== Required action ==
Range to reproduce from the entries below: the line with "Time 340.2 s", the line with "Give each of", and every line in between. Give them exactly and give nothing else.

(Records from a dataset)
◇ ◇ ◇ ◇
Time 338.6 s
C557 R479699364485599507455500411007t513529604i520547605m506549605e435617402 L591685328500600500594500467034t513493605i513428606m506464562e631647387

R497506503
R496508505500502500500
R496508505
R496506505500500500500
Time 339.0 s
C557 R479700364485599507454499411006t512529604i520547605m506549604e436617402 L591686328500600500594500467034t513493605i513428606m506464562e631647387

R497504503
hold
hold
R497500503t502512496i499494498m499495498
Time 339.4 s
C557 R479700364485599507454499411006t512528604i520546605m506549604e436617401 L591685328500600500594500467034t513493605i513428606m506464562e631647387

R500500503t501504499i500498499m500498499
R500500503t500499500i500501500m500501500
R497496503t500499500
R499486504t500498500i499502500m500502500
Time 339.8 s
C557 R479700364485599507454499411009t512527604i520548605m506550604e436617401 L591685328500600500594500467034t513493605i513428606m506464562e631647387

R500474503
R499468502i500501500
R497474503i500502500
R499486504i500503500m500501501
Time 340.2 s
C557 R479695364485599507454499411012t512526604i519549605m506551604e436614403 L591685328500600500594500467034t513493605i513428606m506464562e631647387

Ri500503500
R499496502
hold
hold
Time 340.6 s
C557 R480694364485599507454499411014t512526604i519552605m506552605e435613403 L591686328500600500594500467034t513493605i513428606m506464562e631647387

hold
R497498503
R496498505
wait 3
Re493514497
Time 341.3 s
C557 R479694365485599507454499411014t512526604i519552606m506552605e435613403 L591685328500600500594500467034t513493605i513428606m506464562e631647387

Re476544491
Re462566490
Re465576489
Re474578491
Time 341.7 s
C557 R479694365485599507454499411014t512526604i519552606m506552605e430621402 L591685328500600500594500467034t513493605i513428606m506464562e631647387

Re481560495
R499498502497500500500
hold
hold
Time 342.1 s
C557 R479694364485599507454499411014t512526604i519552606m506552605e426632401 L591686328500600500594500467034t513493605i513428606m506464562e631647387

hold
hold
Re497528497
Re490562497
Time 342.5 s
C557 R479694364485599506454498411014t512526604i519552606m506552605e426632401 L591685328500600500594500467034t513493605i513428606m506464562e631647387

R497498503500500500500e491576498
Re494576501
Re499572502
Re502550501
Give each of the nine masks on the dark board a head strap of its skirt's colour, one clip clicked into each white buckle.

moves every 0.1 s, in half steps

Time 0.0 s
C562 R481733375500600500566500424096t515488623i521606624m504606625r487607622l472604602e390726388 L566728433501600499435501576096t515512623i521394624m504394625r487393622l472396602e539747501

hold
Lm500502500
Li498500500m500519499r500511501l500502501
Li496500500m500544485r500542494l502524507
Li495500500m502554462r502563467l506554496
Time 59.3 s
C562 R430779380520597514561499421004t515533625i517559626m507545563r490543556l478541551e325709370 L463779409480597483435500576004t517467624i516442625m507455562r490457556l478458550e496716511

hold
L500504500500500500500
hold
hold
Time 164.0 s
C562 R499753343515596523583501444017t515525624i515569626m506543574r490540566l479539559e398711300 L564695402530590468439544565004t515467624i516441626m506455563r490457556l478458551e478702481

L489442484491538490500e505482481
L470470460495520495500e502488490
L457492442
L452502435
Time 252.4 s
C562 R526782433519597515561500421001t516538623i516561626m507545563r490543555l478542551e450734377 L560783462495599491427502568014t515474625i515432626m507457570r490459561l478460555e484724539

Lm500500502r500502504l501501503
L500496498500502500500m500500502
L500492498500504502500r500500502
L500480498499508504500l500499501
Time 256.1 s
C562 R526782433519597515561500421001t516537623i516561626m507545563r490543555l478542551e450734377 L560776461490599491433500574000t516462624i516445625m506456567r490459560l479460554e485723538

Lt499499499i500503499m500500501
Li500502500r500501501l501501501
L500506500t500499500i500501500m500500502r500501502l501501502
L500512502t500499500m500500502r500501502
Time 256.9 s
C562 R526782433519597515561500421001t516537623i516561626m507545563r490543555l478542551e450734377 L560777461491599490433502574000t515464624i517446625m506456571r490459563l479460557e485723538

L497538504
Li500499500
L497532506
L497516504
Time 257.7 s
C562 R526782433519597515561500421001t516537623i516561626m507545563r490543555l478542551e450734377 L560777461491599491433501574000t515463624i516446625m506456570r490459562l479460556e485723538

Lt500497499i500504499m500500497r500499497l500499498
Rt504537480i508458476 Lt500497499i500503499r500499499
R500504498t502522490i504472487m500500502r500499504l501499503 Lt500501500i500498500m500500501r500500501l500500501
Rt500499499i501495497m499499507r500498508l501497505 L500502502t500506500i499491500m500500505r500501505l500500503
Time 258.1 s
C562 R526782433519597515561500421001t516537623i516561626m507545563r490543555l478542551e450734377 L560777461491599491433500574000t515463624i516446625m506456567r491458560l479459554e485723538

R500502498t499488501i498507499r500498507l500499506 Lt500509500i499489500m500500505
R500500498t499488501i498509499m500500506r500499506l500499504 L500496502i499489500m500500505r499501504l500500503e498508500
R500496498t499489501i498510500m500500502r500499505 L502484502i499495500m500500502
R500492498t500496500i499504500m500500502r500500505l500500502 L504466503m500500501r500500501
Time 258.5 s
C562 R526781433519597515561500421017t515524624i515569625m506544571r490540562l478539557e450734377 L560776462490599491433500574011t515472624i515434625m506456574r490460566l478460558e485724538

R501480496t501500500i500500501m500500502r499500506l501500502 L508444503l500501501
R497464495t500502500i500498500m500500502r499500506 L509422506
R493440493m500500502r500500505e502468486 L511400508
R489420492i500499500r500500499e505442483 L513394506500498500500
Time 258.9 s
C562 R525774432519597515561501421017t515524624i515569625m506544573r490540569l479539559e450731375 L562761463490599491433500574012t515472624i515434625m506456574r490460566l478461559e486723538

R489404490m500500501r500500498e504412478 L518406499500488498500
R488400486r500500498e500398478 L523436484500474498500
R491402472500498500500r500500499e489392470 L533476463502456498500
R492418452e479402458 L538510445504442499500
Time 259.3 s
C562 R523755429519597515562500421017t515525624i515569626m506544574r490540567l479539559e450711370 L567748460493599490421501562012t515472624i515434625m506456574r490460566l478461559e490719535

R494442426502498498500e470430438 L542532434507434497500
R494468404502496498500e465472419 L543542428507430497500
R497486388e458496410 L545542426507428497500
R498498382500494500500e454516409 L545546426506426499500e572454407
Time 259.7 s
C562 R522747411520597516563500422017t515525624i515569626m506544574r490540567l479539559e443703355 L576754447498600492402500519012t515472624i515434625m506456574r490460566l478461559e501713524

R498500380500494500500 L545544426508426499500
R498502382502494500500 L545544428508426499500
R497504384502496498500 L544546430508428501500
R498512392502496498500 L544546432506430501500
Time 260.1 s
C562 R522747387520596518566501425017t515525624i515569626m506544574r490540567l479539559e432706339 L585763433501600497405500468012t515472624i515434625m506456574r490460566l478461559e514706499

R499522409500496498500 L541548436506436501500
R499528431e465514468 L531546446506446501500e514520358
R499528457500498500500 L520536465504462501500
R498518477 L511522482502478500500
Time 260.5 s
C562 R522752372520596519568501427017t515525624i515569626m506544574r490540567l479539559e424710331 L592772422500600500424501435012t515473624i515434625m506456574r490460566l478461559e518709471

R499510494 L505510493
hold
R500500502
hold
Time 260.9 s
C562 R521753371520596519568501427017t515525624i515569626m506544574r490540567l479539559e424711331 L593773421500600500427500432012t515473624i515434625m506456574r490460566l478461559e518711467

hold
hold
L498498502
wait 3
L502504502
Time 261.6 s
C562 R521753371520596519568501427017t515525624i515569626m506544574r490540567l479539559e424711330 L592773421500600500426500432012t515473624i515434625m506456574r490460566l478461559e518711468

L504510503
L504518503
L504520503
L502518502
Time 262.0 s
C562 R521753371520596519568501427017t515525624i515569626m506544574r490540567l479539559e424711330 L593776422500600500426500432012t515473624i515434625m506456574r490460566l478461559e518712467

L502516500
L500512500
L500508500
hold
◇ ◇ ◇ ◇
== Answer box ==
Time 340.2 s
C557 R479695364485599507454499411012t512526604i519549605m506551604e436614403 L591685328500600500594500467034t513493605i513428606m506464562e631647387

Ri500503500
R499496502
hold
hold
Time 340.6 s
C557 R480694364485599507454499411014t512526604i519552605m506552605e435613403 L591686328500600500594500467034t513493605i513428606m506464562e631647387

hold
R497498503
R496498505
wait 3
Re493514497
Time 341.3 s
C557 R479694365485599507454499411014t512526604i519552606m506552605e435613403 L591685328500600500594500467034t513493605i513428606m506464562e631647387

Re476544491
Re462566490
Re465576489
Re474578491
Time 341.7 s
C557 R479694365485599507454499411014t512526604i519552606m506552605e430621402 L591685328500600500594500467034t513493605i513428606m506464562e631647387

Re481560495
R499498502497500500500
hold
hold
Time 342.1 s
C557 R479694364485599507454499411014t512526604i519552606m506552605e426632401 L591686328500600500594500467034t513493605i513428606m506464562e631647387

hold
hold
Re497528497
Re490562497
Time 342.5 s
C557 R479694364485599506454498411014t512526604i519552606m506552605e426632401 L591685328500600500594500467034t513493605i513428606m506464562e631647387

R497498503500500500500e491576498
Re494576501
Re499572502
Re502550501
Give each of the nine masks on the dark board a head strap of its skirt's colour, one clip clicked into each white buckle.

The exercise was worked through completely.